他不知道是自己记忆出了问题,还是耳朵出了问题,以防万一,又回忆了一遍。
但其实也没什么好确认的,因为除了他自己是红色,其他人的荷包颜色都和他们的名字是对应的,姜洵明明是黑色。
季恒道:“红色明明是……”
姜洵面不改色道:“我抢回来了就是我的。”
季恒有些难以置信,不仅因为姜洵偷藏他的私密之物,也因为姜洵生平第一次如此武断、如此一而再再而三地拒绝他。

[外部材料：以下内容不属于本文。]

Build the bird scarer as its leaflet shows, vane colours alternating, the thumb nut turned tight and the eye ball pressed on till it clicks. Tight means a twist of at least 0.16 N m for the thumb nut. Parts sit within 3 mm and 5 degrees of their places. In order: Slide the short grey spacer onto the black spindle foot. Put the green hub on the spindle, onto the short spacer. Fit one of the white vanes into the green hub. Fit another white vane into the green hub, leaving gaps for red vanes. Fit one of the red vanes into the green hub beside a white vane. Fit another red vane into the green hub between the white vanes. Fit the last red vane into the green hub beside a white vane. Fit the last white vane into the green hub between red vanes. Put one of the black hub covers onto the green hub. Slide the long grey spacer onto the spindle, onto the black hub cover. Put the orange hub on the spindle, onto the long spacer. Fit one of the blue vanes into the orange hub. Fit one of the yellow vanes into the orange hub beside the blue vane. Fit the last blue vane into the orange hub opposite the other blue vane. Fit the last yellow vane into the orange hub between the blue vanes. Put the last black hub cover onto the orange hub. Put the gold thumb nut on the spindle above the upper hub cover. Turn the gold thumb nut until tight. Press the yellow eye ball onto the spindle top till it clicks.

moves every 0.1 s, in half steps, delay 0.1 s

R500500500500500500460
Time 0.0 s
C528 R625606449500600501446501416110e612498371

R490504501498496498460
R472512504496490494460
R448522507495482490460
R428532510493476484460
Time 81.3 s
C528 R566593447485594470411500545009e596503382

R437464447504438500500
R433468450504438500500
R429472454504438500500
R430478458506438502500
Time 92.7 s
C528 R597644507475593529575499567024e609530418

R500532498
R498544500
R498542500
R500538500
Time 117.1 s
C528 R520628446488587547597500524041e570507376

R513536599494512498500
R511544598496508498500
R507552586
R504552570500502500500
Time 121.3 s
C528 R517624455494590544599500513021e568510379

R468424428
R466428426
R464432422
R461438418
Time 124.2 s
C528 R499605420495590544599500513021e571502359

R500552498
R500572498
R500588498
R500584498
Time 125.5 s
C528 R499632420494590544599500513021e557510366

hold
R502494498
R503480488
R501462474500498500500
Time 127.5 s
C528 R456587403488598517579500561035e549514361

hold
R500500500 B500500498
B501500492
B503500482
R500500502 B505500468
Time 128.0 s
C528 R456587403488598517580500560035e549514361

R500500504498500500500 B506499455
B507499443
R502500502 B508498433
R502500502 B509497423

他不敢相信地后退半步,面红耳赤地看向姜洵,伸出一只手道:“还给我。”
姜洵道:“不还。”
“……”
姜洵又不缺这一个荷包,且季恒撞见两次,两次荷包都是空的,里面根本没放任何东西。
既然不需要,又为何不还给他,还总是带在身上呢?
而正在季恒不知该如何理解、如何接受这件事时,姜洵又道:“我可以叫你季恒吗?”
季恒在这个夜晚彻彻底底地意识到姜洵变了,再也无法拿他当一个普通的亲人看待。
他有些生气,说道:“你是君王我是臣子,你是主人我是门客,你当然可以!”
姜洵改口道:“叔叔。”
季恒松了一口气。
而正在他为这仿佛什么都没有变的称呼,感到了舒服一点时,姜洵又说了句让他更疯的话。
他向前一步,说道:“我好像喜欢上你了。”
季恒像挨了当头一棒,大脑一片空白,过了片刻,又话赶话道:“当然,你从小就很……”
只是想起近来种种,季恒也无法再装鸵鸟。
他也在想是不是自己自作多情想歪了,但今晚不说清楚,回去后不知又要纠结多久,便问道:“是……何种喜欢?”
一轮弯月悬挂在庭院上空,殿内屏门皆大敞着,春日晚风温柔地吹了进来。
姜洵道:“我也不知是何种喜欢。”
他已衣冠楚楚,只是此刻,又像是赤|裸裸站在了季恒面前,在等待季恒的审判。
他一五一十道:“只是不知从何时起,忽然开始对叔叔很在意,很牵肠挂肚。”
他也在想,这究竟是从何时起?
但实在是太早了,早到他早就忘记了,只不过这一两年愈发严重。
“明明同住齐王宫,可一和你分开,便又对你日思夜想。吃饭时想,上课时想,睡前想,梦里也想。”
“看到你生病,昏迷不醒,便又很想发疯!”
一开始意识到这一点时,他也吓了一跳。
直至今日,要他直面这一点,他也仍感到手足无措。
他……喜欢季恒?
他,姜洵……喜欢叔叔季恒?
不是亲人之间的那种喜欢,也不是友人之间的那种喜欢,而是——
他兀自说道:“想和你一起吃饭,一起睡觉,想拥抱你,抚摸你。想和你一起做春宫图上……”
话音未落,季恒的纤纤玉手便“啪—”地“抚摸”上了他的脸颊。
他回过神来,看到季恒因羞愤而通红的脸。
季恒怔了怔,看向自己刚“抚摸”过姜洵的手掌,也有些难以置信,说道:“对不起,我……”说着,一脸歉疚地看向了姜洵。
却见姜洵没有丝毫被打的难过,而是用手背蹭了蹭被“抚摸”过的地方,扯起嘴角笑了,竟像是有些暗爽。
“……”
季恒惊呆了,连夜逃出了华阳殿。
——
姜洵爽到了。
他把憋在心里快要憋出病来的话一股脑地、毫无保留地、最真实地说了出来,季恒也给了他最真实的反应,他内心无比坦然。
他一如既往地上课、骑射、看公文,心情一好转起来,比之前都专注了不少。
而只有季恒根本无法集中精神,纠结、煎熬、崩溃,像发了热病的人一样浑身发烫,时不时想躺地上打滚发疯,想摔摔砸砸,想大声尖叫!
再次见面,是在五日后的文德殿。
季恒一袭白衣,头戴进贤冠,跪坐左列上首;姜洵则一袭黑衣,头戴九珠旒冕,坐北朝南。
无论之前发生了什么,无论内心涌动着什么想法,当着外人的面,两人都是一副衣冠楚楚、行事沉稳的正人君子模样。
季恒今日话不太多,许多事都由姜洵主谈,姜洵拍板。
末了,姜洵又问道:“还有何事要议?”
谭康已于几日前启程前往吴国,坐席空着。